The last few weeks have been brutal with heat hot enough to kill more than 250. Facing record demand, the power industry feels it kept its cool.

"I think when you're looking at the wide geographical region that we're talking about and literally the tens of millions of people involved, yes, I think we did a great job," says Bill Brier, of the Edison Electric Institute.

But it is a job that's clearly becoming more demanding, reports CBS News Correspondent Jim Axelrod. Americans are now consuming power four times faster than the growth of the nation's supply.

Which is why they've been sweating at Ameren, the power company for one million customers in and around St. Louis. "It was 103 and real humid here," says Alan Kelley, vice president of Ameren Corporation. "And it was every thing we could do to meet it."

Ameren, like many utilities around the country, gets a hand from deregulation, which has eased the buying and selling and moving of electricity across state lines. So if a heat wave drains electricity in Missouri, and Ameren finds a supply for sale in Florida, St. Louis can be re-supplied with a flip of the switch.

The growing power in power production is the trading floor, not the electric plant. In the last two years, between 10 and 15 per cent of the electricity Ameren has sold to its customers was bought from other utilities rather than generated themselves.

"Power is traded 24 hours a day, seven days a week," Kelley says.

While the power trading business has doubled this decade, it's just the opposite trend for the nation's "buffer supply" -- the extra power used to deal with summers like this one. The answer, say independent analysts, is not building more trading floors, but more power plants.

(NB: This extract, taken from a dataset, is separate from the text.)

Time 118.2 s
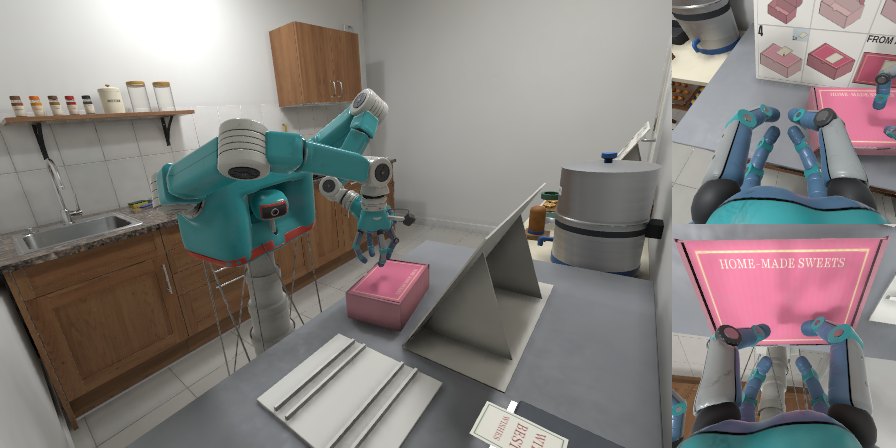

"That can make things more efficient up to a point. But there's a limit to how much you can do with that. At some point you have to bring on new capacity to meet the growing demand," says Jay Hakes of the Energy Information Administration.

The next five years should see enough new plants come online to raise the buffer supply to more comforting levels. But with air conditioning raising the average family power bill $100 a summer, there is plenty of incentive for another way to stretch the existing supply: conservation.